Energy Articles and Issues that Affect our Energy Future
Submitted by Bill on December 18, 2007 - 5:50pm
Since I read science journals and study the questions of energy, oil, fossil carbon, and alternative energies on a daily basis, I'm always running across new articles and ideas that strike me as at least interesting, and sometimes very, very important.
So I'm starting a thread to discuss energy issues and articles that aren't specifically about oil, but which directly affect the future of our energy supply.
The first article to follow...

"Coal Ash is More Radioactive Than Nuclear Waste" Sci-Am
I have a friend, who, naturally, works in the nuclear industry, who has been telling me this for years - the waste from coal burning electrical generators is more radioactive and more dangerous than the waste from nuclear generators.
This Scientific American article from today restates this claim. Not only is coal mining dangerous for the environment, and coal pollutants dangerous for the environment (causing both many human deaths from lung disease, and significant damage to property and agriculture and the environment from acidic rain), but coal plants irradiate the people living near them at higher levels than nuclear plants.
The title of the article seems disingenuous - the article really doesn't address the nuclear waste that worries people - the high level waste that we still havn't figured out how to dispose of safely, so it just sits in tanks and casks in buildings around the nuclear plants.
And Scientific American has been accused many times of basically being the voice of industry, which is probably true enough. This article seems like an apology for the nuclear industry, and the research that this article is based on is old, from 1978 in fact.
But, apology for nukes or not (and I would say that it is), it does underscore a fact we have to face - all sources of energy are going to have costs. if we go with wind, birds die. Solar manufacturing produces pollutants. Fossil carbons contain pollutants, and produce greenhouse gas when burned.
Our society has a lot of thinking and research to do, to prepare for our energy future.
The CEO of Shell OIl discusses Climate Change & End of Cheap Oil
In what has to be considered a remarkably far-sighted move, the CEO of Shell oil has written a letter to all Shell employees, which he says is meant for open external distribution to the public, in which he discusses Carbon and the future of the oil industry.
It's a brilliant letter.
Monbiot on the Citibank Peak Oil Report - "Is There A Plan?"
A short time ago Citibank released a private report on the oil supply, one that few people have seen and the media hasn't yet reported. But some people HAVE read it, and what it seems to be saying is that peak oil is happening, it's happening now, and investors had better prepare for it.
It's not easy to see the actual report - but it has finally been posted to the net, and here's a link to the pdf - http://peakoil.solarhorizons.com/reports/Citi-Oil-Report.pdf
The report is in finance-speak, so it's not intended to be easy to understand for the layman. British commentator George Monbiot has offered a summary, parts of which are included in the Alternet Artcle below.
http://www.alternet.org/environment/76782/
Monbiot tells us that the only plans that the Governments of the world seem to have to deal with peak oil, and a declining oil supply, is to switch to biofuels. But, he says, the recent reports on the economics and the greenhouse gas impacts of biofuels (summary - the economics are not good, and biofuels create more greenhouse gasses in their production than petroleum does) shows us that the government's proposed solution of biofuels probably won't work, and at the very least, it will raise up a whole host of new problems.
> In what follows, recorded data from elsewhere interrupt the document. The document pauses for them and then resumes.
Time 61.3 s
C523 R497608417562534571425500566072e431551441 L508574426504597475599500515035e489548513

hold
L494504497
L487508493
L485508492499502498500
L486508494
Not the least of which would be worldwide food shortages and dramatic food price increases. The prices of grains worldwide right now are at all time highs, and the reserve of stored grains are at all time lows - never in the past 60 years has our food supply been in the fragile state it's in right now. Some of the grain shortages are due to global warming and, but some can be directly attributed to the ethanol industry, which is still in the baby stage. How high will food prices go if we HAVE to replace declining oil supplies with food-based fuel?
Here's more from Monbiot on the biofuels problem:
So, what's the summary? It's pretty simple. There are no easy solutions - so we better start looking at some of the hard solutions. We will have to switch to an electricity economy, rather than a chemical liquid fuel based economy. We have to redesign cities, abandon the suburbs, and start inventing a new lifestyle to replace the wasteful oil lifestyle.
This will take a crash program of experimentation and invention. And the sooner we face what is happening, and get started inventing a new way of life, the better off we are going to be. And the more secure Pennsylvania and this nation will be.